All of which is just a way of saying that I’m never completely sure where I’m going, and in this story that is even more true than usual. I know from Roland’s vision near the end that his world is indeed moving on because Roland's universe exists within a single molecule of a weed dying in some cosmic vacant lot (I think I probably got this idea from Clifford D. Simak’s Ring Around the Sun; please don’t sue me, Cliff!), and I know that the drawing involves calling three people from our own world (as Jake himself was called by the man in black) who will join Roland in his quest for the Dark Tower– I know that because segments of the second cycle of stories (called “The Drawing of the Three”) have already been written.

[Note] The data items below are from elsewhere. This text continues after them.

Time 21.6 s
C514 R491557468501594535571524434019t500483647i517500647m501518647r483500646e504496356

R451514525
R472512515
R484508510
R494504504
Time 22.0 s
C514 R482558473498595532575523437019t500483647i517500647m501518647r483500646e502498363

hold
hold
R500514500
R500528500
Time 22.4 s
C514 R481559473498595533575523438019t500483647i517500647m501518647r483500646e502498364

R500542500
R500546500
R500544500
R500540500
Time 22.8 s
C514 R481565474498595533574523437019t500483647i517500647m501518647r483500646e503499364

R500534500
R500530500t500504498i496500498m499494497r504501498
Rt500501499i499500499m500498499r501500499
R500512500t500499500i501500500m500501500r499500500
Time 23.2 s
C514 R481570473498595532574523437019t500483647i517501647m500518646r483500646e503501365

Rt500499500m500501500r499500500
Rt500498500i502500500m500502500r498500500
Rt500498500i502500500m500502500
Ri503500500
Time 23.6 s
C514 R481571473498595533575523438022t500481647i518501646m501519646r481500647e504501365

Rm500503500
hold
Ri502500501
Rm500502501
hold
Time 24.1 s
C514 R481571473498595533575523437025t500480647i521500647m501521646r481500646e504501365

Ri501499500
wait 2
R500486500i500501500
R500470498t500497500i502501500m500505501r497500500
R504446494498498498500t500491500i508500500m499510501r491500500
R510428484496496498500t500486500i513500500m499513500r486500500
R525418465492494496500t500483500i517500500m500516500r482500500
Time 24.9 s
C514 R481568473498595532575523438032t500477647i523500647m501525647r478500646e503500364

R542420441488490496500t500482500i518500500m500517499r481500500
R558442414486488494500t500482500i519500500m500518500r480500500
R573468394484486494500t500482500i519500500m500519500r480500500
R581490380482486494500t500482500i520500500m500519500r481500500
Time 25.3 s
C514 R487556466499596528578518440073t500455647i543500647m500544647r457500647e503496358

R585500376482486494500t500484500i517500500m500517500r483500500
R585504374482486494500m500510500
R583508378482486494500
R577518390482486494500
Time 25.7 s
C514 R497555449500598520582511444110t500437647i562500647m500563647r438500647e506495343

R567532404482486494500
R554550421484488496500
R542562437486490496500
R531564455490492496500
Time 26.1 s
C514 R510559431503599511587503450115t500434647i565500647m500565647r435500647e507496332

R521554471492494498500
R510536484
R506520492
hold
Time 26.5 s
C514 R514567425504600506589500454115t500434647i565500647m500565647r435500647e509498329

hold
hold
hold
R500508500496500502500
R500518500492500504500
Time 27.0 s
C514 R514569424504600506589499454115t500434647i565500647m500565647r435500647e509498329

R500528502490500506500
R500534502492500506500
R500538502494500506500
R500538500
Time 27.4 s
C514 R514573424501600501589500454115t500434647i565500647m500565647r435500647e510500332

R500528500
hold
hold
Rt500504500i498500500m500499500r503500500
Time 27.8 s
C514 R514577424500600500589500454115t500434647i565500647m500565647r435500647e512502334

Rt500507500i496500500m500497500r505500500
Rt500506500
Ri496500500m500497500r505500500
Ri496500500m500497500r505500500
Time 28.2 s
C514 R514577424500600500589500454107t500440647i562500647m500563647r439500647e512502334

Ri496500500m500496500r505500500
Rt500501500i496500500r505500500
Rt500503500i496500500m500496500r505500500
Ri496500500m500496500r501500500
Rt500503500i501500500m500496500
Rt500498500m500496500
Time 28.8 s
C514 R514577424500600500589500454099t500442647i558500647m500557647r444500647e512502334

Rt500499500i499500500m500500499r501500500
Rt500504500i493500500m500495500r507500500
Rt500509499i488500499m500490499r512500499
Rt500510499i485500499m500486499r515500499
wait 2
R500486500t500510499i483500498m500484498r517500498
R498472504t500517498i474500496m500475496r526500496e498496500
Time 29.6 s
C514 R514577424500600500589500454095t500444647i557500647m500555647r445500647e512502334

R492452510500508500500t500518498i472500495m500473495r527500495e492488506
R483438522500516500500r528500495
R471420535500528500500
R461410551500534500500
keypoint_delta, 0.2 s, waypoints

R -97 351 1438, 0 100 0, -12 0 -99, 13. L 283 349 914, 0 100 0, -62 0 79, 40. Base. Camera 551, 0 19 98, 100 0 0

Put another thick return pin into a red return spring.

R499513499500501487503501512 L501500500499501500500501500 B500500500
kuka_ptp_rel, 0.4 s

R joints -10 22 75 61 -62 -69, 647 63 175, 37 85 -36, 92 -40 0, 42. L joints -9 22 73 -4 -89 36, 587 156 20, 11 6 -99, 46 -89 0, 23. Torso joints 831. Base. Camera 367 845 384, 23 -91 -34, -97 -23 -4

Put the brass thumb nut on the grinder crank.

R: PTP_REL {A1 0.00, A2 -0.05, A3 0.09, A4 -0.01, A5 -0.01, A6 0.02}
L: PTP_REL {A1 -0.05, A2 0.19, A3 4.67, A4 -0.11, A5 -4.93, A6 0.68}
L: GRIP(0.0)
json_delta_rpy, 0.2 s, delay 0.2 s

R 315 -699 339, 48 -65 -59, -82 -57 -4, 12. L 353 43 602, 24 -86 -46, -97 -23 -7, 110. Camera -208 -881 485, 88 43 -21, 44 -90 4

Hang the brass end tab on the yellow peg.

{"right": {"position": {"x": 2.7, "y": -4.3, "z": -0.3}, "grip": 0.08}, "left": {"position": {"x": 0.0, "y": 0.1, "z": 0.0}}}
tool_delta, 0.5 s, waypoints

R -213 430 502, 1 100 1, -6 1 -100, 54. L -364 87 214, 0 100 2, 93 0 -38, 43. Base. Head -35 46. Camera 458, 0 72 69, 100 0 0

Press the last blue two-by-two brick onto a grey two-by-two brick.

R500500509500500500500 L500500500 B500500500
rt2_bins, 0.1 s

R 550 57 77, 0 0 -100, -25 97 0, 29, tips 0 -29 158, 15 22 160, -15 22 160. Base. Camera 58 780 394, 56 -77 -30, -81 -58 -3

But what of the gunslinger’s murky past? God, I know so little. The revolution that topples the gunslinger’s “world of light”? I don’t know. Roland’s final confrontation with Marten, who seduces his mother and kills his father? Don’t know. The deaths of Roland’s compatriots, Cuthbert and Jamie, or his adventures during the years between his

coming of age and his first appearance to us in the desert?

I don’t know that, either. And there’s this girl, Susan. Who

is she? Don’t know.

Except somewhere inside, I do. Somewhere inside I know all of those things, and there is no need of an argument, or a synopsis, or an outline (outlines are the last resource of bad fiction writers who wish to God they were writing masters’ theses). When it’s time, those things– and their relevance to the gunslinger’s quest—will roll out as naturally as tears or laughter. And if they never get around to rolling out, well, as Confucius once said, five hundred million Red Chinese don’t give a shit.

I do know this: at some point, at some magic time, there will be a purple evening (an evening made for romance!) when Roland will come to his dark tower, and approach it, winding his horn.., and if I should ever get there, you’ll be the first to know.